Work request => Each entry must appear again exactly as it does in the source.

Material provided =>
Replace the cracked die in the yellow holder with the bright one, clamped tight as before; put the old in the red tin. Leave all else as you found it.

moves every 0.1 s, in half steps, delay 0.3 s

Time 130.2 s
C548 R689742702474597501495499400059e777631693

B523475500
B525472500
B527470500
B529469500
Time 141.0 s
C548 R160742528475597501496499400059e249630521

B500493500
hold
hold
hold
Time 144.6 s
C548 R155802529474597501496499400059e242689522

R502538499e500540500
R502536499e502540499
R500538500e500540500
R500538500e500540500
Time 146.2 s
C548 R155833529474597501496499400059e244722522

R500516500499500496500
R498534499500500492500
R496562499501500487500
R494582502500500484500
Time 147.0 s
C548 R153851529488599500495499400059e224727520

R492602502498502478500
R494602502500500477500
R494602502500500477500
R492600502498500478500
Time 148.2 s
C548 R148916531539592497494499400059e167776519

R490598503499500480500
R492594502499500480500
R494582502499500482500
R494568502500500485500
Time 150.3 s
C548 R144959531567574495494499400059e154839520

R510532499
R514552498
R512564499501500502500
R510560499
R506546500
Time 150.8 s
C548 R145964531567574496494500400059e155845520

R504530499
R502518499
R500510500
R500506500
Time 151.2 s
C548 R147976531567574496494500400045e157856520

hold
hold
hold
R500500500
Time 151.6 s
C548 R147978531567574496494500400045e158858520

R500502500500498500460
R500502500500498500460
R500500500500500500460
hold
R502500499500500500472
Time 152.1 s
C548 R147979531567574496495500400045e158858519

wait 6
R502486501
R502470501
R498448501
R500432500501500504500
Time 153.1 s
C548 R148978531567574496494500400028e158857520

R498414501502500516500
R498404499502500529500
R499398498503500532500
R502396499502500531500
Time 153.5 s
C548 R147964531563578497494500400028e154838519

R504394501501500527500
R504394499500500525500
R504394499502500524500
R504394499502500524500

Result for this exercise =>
Replace the cracked die in the yellow holder with the bright one, clamped tight as before; put the old in the red tin. Leave all else as you found it.

moves every 0.1 s, in half steps, delay 0.3 s

Time 130.2 s
C548 R689742702474597501495499400059e777631693

B523475500
B525472500
B527470500
B529469500
Time 141.0 s
C548 R160742528475597501496499400059e249630521

B500493500
hold
hold
hold
Time 144.6 s
C548 R155802529474597501496499400059e242689522

R502538499e500540500
R502536499e502540499
R500538500e500540500
R500538500e500540500
Time 146.2 s
C548 R155833529474597501496499400059e244722522

R500516500499500496500
R498534499500500492500
R496562499501500487500
R494582502500500484500
Time 147.0 s
C548 R153851529488599500495499400059e224727520

R492602502498502478500
R494602502500500477500
R494602502500500477500
R492600502498500478500
Time 148.2 s
C548 R148916531539592497494499400059e167776519

R490598503499500480500
R492594502499500480500
R494582502499500482500
R494568502500500485500
Time 150.3 s
C548 R144959531567574495494499400059e154839520

R510532499
R514552498
R512564499501500502500
R510560499
R506546500
Time 150.8 s
C548 R145964531567574496494500400059e155845520

R504530499
R502518499
R500510500
R500506500
Time 151.2 s
C548 R147976531567574496494500400045e157856520

hold
hold
hold
R500500500
Time 151.6 s
C548 R147978531567574496494500400045e158858520

R500502500500498500460
R500502500500498500460
R500500500500500500460
hold
R502500499500500500472
Time 152.1 s
C548 R147979531567574496495500400045e158858519

wait 6
R502486501
R502470501
R498448501
R500432500501500504500
Time 153.1 s
C548 R148978531567574496494500400028e158857520

R498414501502500516500
R498404499502500529500
R499398498503500532500
R502396499502500531500
Time 153.5 s
C548 R147964531563578497494500400028e154838519

R504394501501500527500
R504394499500500525500
R504394499502500524500
R504394499502500524500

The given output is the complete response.